- Nigeria halts 15% fuel-import tax over inflation fears
- Regulators warn against hoarding and panic buying
ABUJA, NIGERIA – Nigeria has suspended its planned 15% tax on imported gasoline, pausing a controversial measure that officials feared would trigger fresh fuel price hikes and worsen the country’s cost-of-living crisis.
The Nigerian Midstream and Downstream Petroleum Regulatory Authority (NMDPRA) announced the suspension, saying the ad valorem levy on imported Premium Motor Spirit (PMS) and diesel “is no longer in view.”
“It should also be noted that the implementation of the 15 per cent ad-valorem import duty on imported Premium Motor Spirit and Diesel is no longer in view,” the Authority said in a statement signed by George Ene-Ita, its public affairs director.
The regulator urged market players to resist price speculation. “The Authority wishes to use this opportunity to advise against any hoarding, panic buying, or non-market reflective escalation of prices of petroleum products,” Ene-Ita said.
He added that Nigeria has “enough robust domestic supply of petroleum products… sourced from both local refineries and importation to ensure timely replenishment of stocks at storage and retail stations during this period.”
Policy reversal amid economic strain
President Bola Tinubu approved the import tax in October, arguing it was needed to protect local refiners – including the $20 billion Dangote Refinery – and correct long-standing distortions that made imported fuel cheaper than locally refined products. The government said the levy would support industrial investment and level the playing field.
But critics warned the tax would push petrol prices even higher, stoking inflation in a nation already grappling with one of its worst economic shocks in decades. Nigeria scrapped its petrol subsidy and liberalised foreign exchange rates in mid-2023, triggering steep increases in fuel costs and a sharp depreciation of the naira. The twin reforms, enacted just weeks apart, helped ignite an inflation surge that has pushed millions deeper into poverty.
A World Bank report in October – From Policy to People – projected that the number of Nigerians living in poverty will reach 139 million this year despite the reforms.

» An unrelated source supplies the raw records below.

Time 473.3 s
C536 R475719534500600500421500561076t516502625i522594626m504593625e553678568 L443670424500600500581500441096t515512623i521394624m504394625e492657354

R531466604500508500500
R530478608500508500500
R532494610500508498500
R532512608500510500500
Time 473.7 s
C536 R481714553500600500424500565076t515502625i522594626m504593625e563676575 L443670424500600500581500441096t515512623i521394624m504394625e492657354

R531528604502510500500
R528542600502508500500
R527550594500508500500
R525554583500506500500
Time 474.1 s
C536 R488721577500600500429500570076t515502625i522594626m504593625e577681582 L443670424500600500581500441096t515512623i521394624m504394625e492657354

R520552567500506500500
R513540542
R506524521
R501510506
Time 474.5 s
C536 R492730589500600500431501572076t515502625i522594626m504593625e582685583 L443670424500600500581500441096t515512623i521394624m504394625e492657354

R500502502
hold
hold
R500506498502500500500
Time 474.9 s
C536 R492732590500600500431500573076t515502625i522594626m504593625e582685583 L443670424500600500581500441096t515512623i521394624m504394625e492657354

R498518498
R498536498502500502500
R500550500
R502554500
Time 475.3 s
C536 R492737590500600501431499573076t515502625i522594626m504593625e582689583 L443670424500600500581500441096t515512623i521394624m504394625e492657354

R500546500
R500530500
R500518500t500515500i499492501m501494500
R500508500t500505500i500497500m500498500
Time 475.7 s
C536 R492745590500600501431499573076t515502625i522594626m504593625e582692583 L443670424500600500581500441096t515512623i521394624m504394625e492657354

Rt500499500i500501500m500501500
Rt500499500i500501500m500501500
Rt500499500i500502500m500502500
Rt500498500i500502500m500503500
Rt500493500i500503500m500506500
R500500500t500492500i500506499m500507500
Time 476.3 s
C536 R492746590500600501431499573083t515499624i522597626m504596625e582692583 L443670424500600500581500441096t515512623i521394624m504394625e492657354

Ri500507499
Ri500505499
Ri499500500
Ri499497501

Economist Ayo Teriba welcomed the government’s decision to step back, calling it a sign that officials are listening to public sentiment. “There is nothing wrong with the government testing the waters to know if the people are opposed to the plan. It is not yet a policy in place, so it does not amount to a policy somersault,” he told Allen Dreyfus.
“It is a responsible government that will do that,” he said, noting that while some business groups supported the tax, “some people opposed the plan.”
Teriba added that this is not the first time authorities have reversed course in response to public complaints. He pointed to the government’s introduction of a 4% customs duty on the FoB value of imports earlier this year. After protests from importers and shippers, the levy was suspended in August, reintroduced in September and withdrawn again as opposition mounted.
The economist argued that imposing new taxes now would be unfair given the hardship triggered by subsidy removal and the currency’s deep devaluation. The suspension, he said, offers “relief to Nigerians after all that the people suffered.”